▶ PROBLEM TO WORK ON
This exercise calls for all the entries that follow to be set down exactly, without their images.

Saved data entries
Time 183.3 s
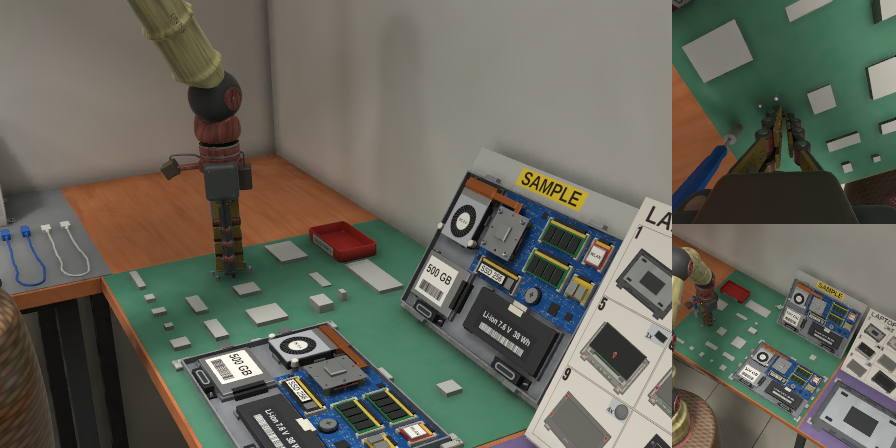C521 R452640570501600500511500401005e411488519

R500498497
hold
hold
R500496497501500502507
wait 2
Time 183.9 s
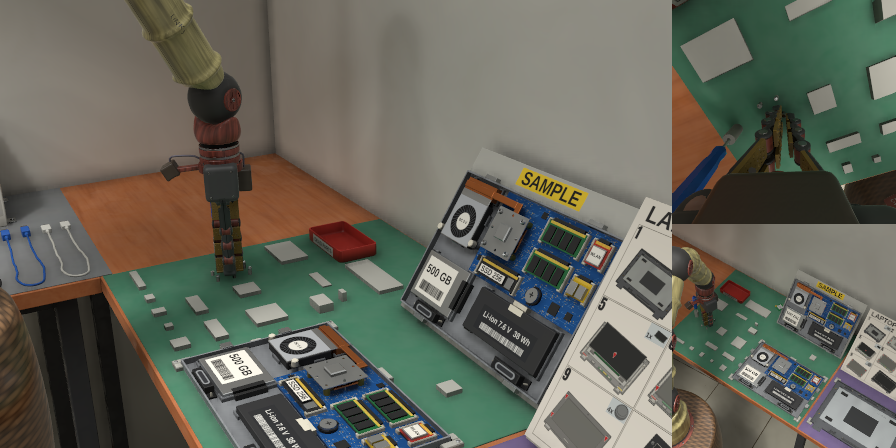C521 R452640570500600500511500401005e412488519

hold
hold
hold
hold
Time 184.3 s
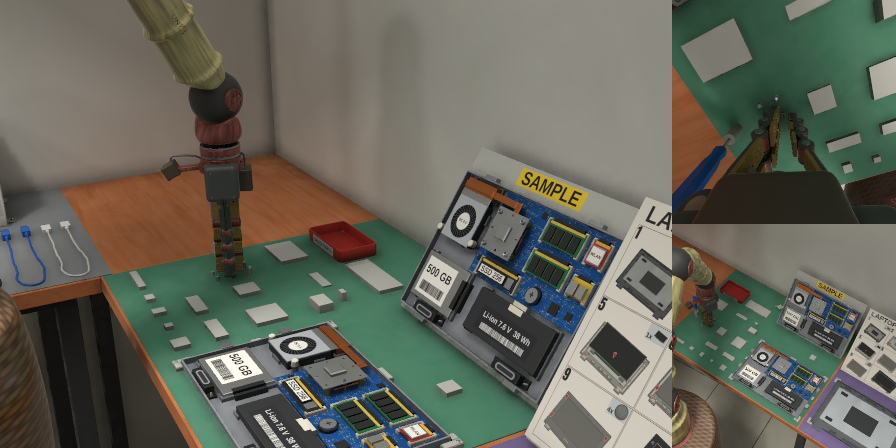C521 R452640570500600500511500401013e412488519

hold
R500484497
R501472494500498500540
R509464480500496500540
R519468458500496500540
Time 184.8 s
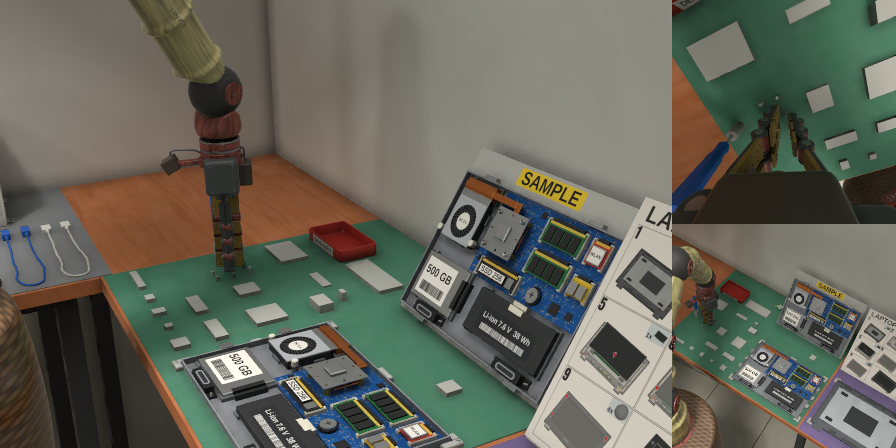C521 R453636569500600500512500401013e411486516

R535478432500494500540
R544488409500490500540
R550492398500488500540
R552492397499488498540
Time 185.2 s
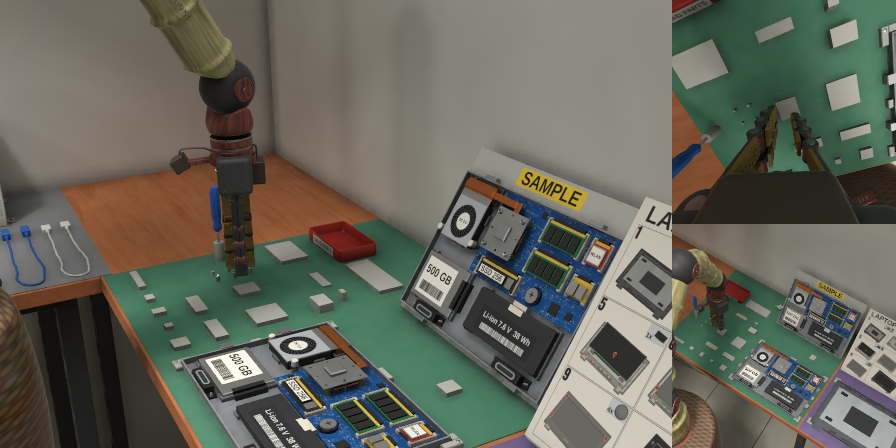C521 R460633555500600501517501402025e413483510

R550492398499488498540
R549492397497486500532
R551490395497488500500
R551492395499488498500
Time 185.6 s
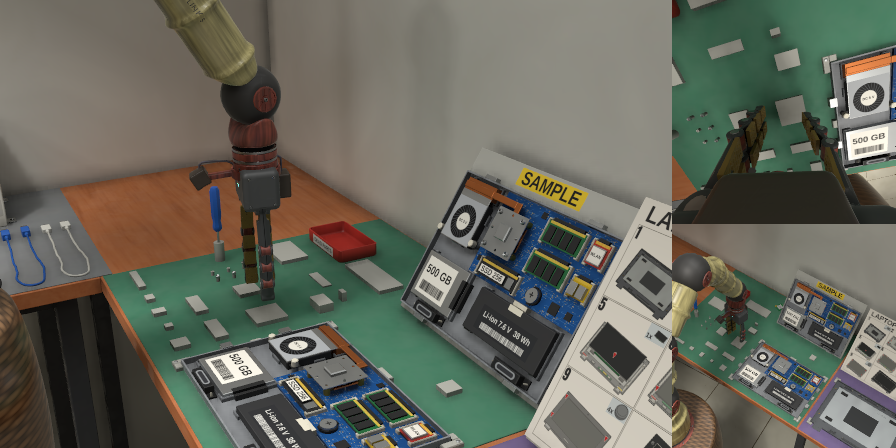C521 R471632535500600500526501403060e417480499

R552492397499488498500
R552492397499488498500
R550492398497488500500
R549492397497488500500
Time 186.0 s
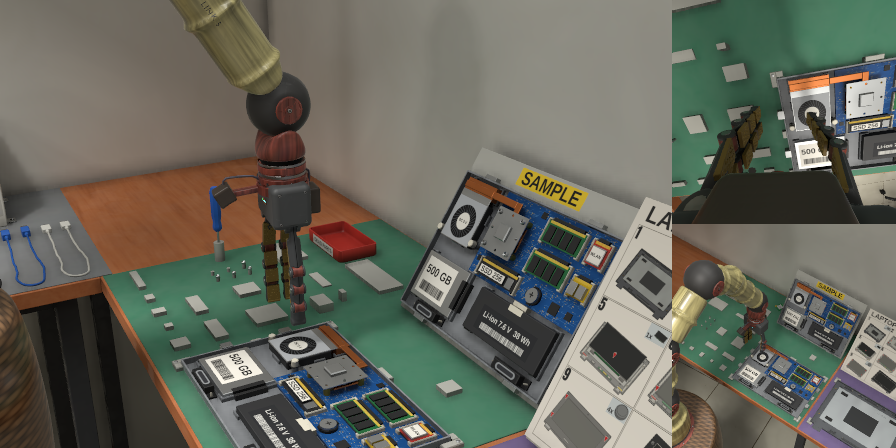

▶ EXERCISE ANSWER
Time 183.3 s
C521 R452640570501600500511500401005e411488519

R500498497
hold
hold
R500496497501500502507
wait 2
Time 183.9 s
C521 R452640570500600500511500401005e412488519

hold
hold
hold
hold
Time 184.3 s
C521 R452640570500600500511500401013e412488519

hold
R500484497
R501472494500498500540
R509464480500496500540
R519468458500496500540
Time 184.8 s
C521 R453636569500600500512500401013e411486516

R535478432500494500540
R544488409500490500540
R550492398500488500540
R552492397499488498540
Time 185.2 s
C521 R460633555500600501517501402025e413483510

R550492398499488498540
R549492397497486500532
R551490395497488500500
R551492395499488498500
Time 185.6 s
C521 R471632535500600500526501403060e417480499

R552492397499488498500
R552492397499488498500
R550492398497488500500
R549492397497488500500
Time 186.0 s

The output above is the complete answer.